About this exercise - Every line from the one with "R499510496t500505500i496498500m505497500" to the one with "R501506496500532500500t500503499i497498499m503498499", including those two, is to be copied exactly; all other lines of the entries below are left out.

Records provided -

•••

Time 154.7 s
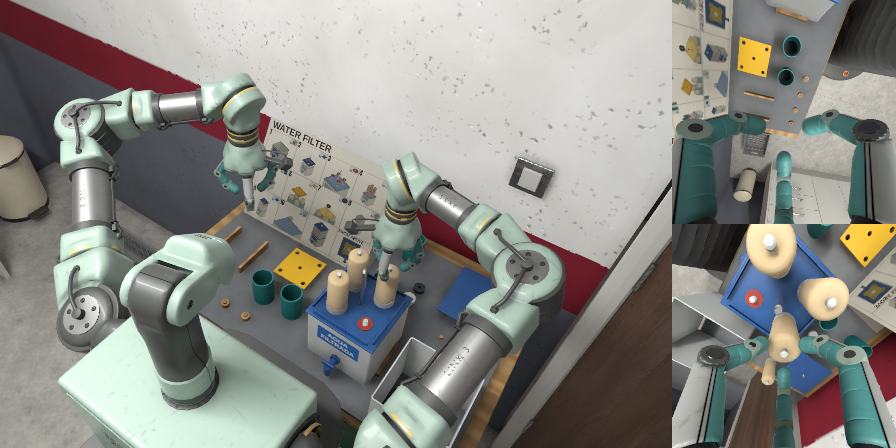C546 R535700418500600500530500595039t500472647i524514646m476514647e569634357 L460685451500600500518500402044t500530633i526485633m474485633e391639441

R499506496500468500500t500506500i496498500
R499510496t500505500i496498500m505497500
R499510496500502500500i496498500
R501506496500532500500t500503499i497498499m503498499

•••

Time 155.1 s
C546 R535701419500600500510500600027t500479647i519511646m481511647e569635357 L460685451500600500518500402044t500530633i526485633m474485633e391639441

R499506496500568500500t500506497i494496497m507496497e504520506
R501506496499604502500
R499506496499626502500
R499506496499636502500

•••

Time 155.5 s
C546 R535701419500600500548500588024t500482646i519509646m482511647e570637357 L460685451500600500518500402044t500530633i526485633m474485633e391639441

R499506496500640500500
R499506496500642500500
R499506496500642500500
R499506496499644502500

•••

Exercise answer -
R499510496t500505500i496498500m505497500
R499510496500502500500i496498500
R501506496500532500500t500503499i497498499m503498499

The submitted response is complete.